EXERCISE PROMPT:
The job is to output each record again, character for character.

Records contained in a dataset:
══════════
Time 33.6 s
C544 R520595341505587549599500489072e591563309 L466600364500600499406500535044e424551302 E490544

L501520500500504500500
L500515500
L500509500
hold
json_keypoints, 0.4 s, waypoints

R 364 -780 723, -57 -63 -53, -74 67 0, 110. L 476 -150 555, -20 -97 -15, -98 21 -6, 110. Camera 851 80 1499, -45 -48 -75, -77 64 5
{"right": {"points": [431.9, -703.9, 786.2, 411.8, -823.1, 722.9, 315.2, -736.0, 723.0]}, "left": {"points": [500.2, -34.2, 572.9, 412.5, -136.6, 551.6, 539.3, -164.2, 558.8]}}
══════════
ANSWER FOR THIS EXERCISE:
Time 33.6 s
C544 R520595341505587549599500489072e591563309 L466600364500600499406500535044e424551302 E490544

L501520500500504500500
L500515500
L500509500
hold
json_keypoints, 0.4 s, waypoints

R 364 -780 723, -57 -63 -53, -74 67 0, 110. L 476 -150 555, -20 -97 -15, -98 21 -6, 110. Camera 851 80 1499, -45 -48 -75, -77 64 5
{"right": {"points": [431.9, -703.9, 786.2, 411.8, -823.1, 722.9, 315.2, -736.0, 723.0]}, "left": {"points": [500.2, -34.2, 572.9, 412.5, -136.6, 551.6, 539.3, -164.2, 558.8]}}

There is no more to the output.